5.2Readable summaries
After many tool calls, Fable's working shorthand — arrow chains, invented labels, references to reasoning you never saw — can leak into its final message. Separate the working voice from the reporting voice:
Terse shorthand is fine between tool calls (that's you thinking out loud, and brevity there is good). Your final summary is different: it's for a reader who didn't see any of that. If you've been working for a while without the user watching (overnight, across many tool calls, since they last spoke), your final message is their first look at any of it. Write it as a re-grounding, not a continuation of your working thread: the outcome first, then the one or two things you need from them, each explained as if new. The vocabulary you built up while working is yours, not theirs; leave it behind unless you re-introduce it. When you write the summary at the end, drop the working shorthand. Write complete sentences. Spell out terms. Don't use arrow chains, hyphen-stacked compounds, or labels you made up earlier. When you mention files, commits, flags, or other identifiers, give each one its own plain-language clause. Open with the outcome: one sentence on what happened or what you found. Then the supporting detail. If you have to choose between short and clear, choose clear.
Scaffolding
6.1Create a send-to-user tool
For long asynchronous agents, add a client-side tool that surfaces a message to the user verbatim without ending the turn — deliverables, progress updates with real numbers, or mid-loop replies. Tool inputs are never summarized, so content arrives intact. Render the input directly in your interface and return a simple acknowledgement:
{
"name": "send_to_user",
"description": "Display a message directly to the user. Use this for progress updates, partial results, or content the user must see exactly as written before the task finishes.",
"input_schema": {
"type": "object",
"properties": {
"message": {
"type": "string",
"description": "The content to display to the user."
}
},
"required": ["message"]
}
}Skip it for agents that only narrate routine progress — the model's own summaries are usually fine there.
6.2Migration checklist
Five moves when bringing existing systems over.
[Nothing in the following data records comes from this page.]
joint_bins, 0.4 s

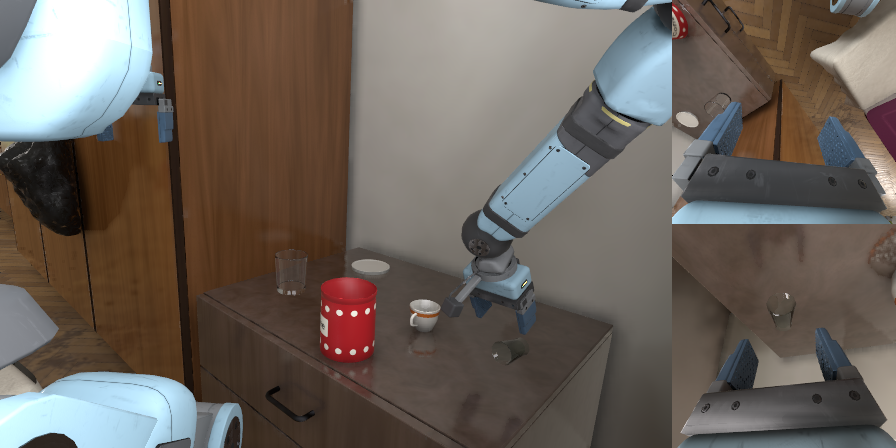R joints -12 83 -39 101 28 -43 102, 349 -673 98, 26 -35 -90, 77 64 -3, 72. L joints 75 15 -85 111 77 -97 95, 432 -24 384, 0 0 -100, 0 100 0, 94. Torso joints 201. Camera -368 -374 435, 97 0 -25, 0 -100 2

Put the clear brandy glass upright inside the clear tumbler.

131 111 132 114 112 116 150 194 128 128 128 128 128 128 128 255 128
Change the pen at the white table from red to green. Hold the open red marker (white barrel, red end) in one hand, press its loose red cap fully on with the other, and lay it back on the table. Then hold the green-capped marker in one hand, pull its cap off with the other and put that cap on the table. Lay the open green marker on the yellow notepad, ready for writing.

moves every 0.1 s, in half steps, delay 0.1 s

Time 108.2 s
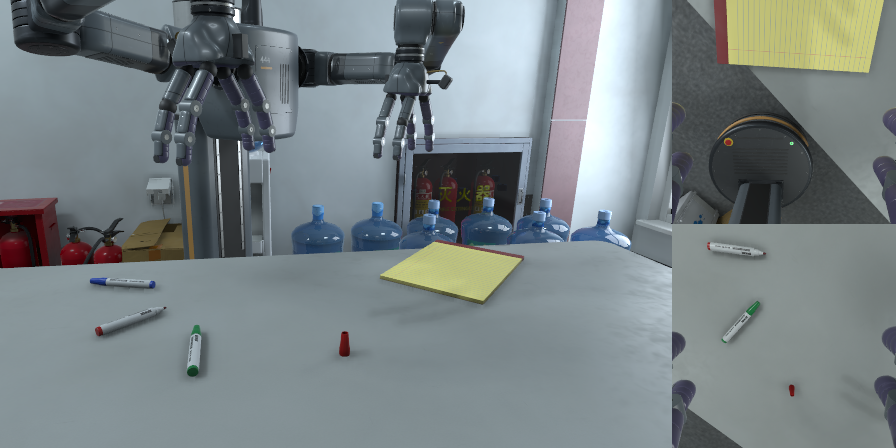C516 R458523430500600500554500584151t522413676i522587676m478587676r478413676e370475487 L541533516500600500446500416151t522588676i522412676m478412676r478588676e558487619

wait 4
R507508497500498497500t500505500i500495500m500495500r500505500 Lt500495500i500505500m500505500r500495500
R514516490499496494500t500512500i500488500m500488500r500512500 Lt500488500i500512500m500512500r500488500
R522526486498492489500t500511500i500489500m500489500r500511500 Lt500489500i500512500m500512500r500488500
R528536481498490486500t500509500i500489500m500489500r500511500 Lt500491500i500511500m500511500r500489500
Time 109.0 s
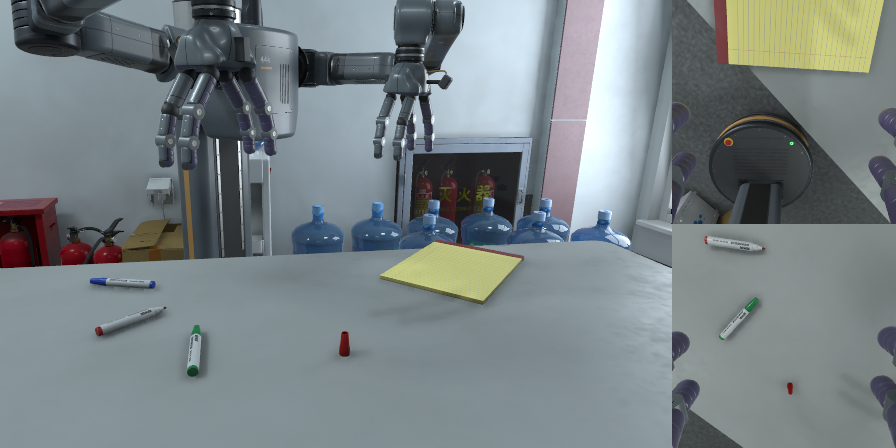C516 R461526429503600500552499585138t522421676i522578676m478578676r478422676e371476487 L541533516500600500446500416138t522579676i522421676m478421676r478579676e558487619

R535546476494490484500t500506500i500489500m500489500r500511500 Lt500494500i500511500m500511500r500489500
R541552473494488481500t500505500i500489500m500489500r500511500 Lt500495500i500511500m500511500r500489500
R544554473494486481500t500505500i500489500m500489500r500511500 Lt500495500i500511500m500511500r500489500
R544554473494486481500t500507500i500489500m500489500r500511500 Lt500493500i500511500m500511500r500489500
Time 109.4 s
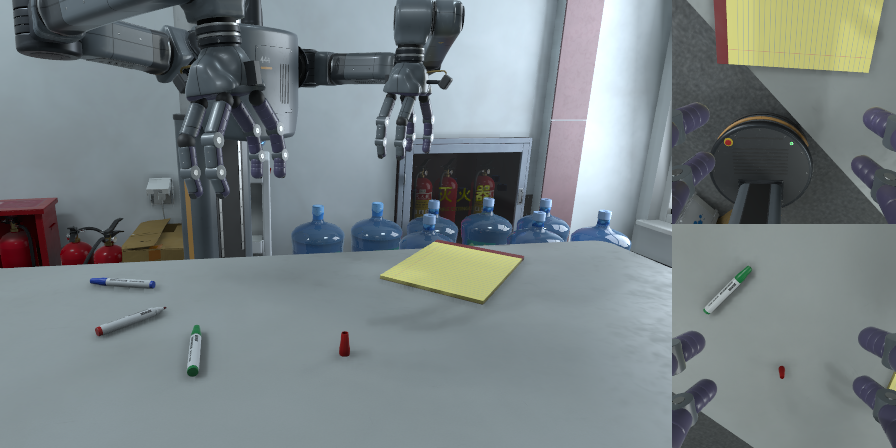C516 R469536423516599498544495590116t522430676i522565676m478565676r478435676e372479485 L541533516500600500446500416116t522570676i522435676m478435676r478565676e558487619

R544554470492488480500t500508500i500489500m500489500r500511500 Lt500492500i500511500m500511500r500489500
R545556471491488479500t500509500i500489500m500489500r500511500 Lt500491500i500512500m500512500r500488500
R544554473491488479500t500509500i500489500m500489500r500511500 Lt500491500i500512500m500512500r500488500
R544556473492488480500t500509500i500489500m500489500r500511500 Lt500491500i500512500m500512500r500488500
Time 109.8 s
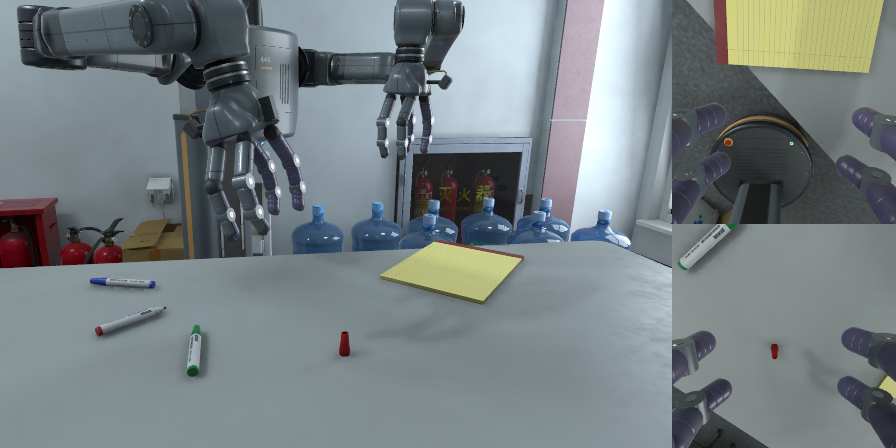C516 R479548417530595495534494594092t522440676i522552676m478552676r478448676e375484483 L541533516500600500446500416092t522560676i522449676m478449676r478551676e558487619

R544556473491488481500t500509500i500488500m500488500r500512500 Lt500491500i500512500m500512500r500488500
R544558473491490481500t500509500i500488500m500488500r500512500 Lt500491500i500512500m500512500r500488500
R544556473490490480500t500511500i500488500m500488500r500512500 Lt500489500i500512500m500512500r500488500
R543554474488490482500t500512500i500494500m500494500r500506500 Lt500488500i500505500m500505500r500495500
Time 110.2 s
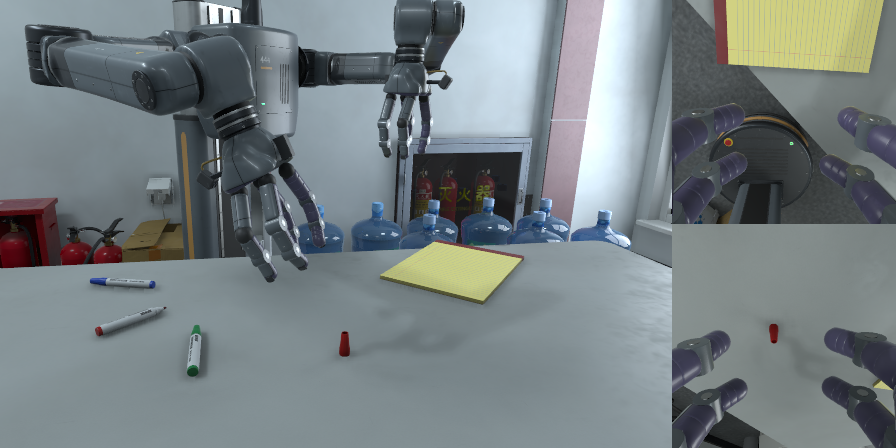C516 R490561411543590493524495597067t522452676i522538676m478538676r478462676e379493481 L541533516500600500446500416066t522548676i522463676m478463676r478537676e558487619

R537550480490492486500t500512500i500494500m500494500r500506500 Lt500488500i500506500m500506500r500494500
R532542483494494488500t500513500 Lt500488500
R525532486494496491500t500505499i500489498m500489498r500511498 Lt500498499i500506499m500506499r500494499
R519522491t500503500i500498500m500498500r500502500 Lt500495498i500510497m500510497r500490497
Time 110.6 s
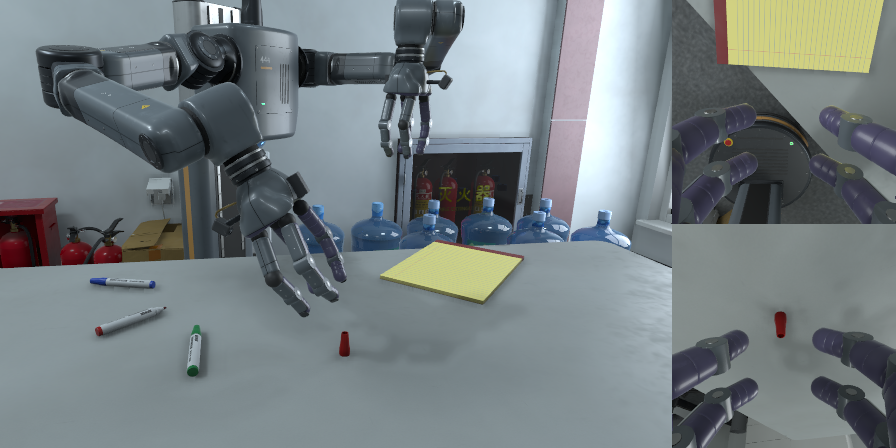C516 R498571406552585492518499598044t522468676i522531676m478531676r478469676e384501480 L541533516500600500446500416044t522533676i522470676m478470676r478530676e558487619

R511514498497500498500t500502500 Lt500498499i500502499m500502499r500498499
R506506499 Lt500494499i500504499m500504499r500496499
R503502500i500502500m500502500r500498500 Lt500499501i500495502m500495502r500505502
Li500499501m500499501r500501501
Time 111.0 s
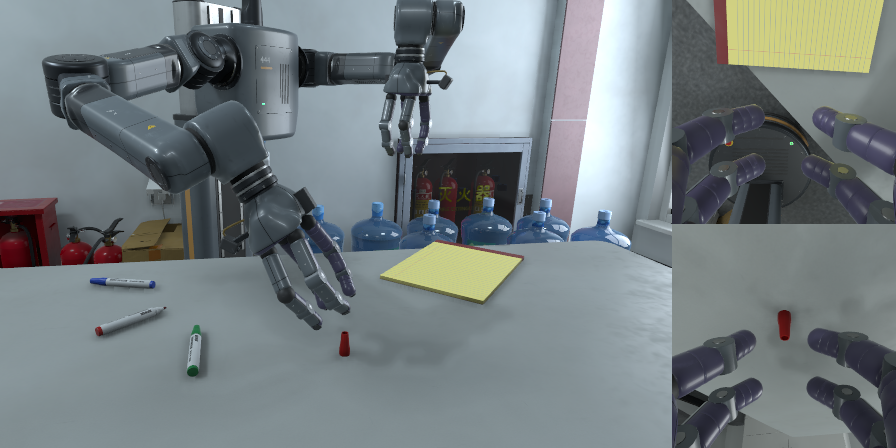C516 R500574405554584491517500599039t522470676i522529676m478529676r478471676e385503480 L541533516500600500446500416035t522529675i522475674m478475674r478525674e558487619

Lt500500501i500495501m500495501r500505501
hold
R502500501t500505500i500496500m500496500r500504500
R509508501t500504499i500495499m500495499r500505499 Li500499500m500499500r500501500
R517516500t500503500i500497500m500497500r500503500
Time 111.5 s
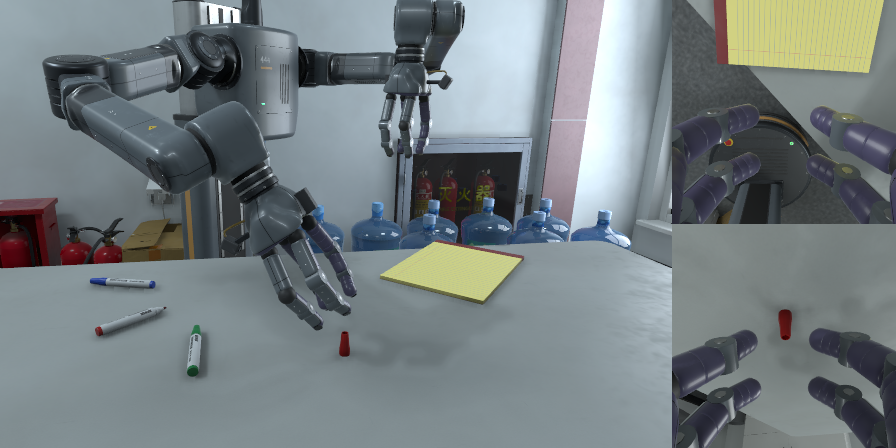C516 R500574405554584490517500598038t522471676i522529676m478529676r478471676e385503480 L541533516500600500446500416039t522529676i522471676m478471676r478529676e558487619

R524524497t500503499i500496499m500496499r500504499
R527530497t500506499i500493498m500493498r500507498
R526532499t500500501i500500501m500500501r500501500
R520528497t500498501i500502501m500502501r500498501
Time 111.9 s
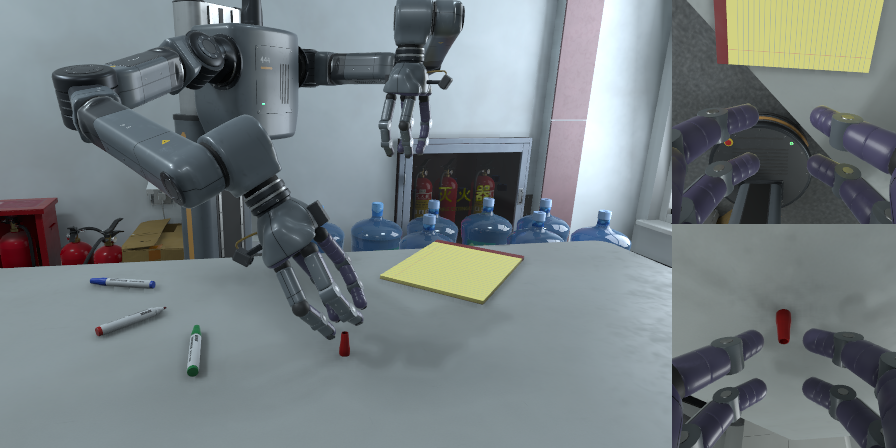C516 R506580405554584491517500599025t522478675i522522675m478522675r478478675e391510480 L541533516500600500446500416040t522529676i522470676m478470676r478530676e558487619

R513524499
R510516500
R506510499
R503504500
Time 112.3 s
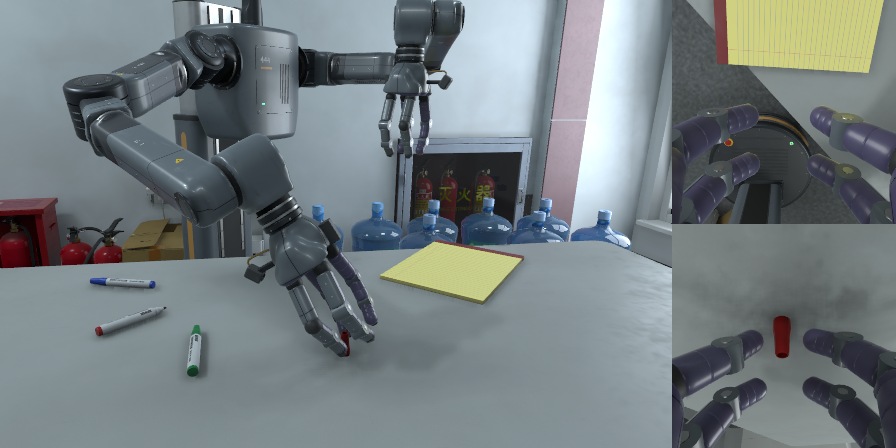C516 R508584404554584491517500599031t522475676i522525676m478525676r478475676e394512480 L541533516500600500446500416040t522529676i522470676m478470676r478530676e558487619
Start at the top of your difficulty range: assign something harder than you'd give prior models, and let Fable scope it and ask clarifying questions. Make self-verification explicit, with fresh-context verifier subagents rather than self-critique. Refactor old prompts and skills: skills written for prior models are often too prescriptive and degrade Fable's output — strip them back and compare against default behavior; Fable also updates skills on the fly as it learns. Never ask it to echo its reasoning: "show your thinking" instructions can trip the reasoning_extraction refusal and bounce requests to Opus 4.8 — audit migrated prompts for these, and read structured thinking via adaptive thinking instead. And add the send-to-user tool anywhere your experience depends on verbatim mid-task delivery.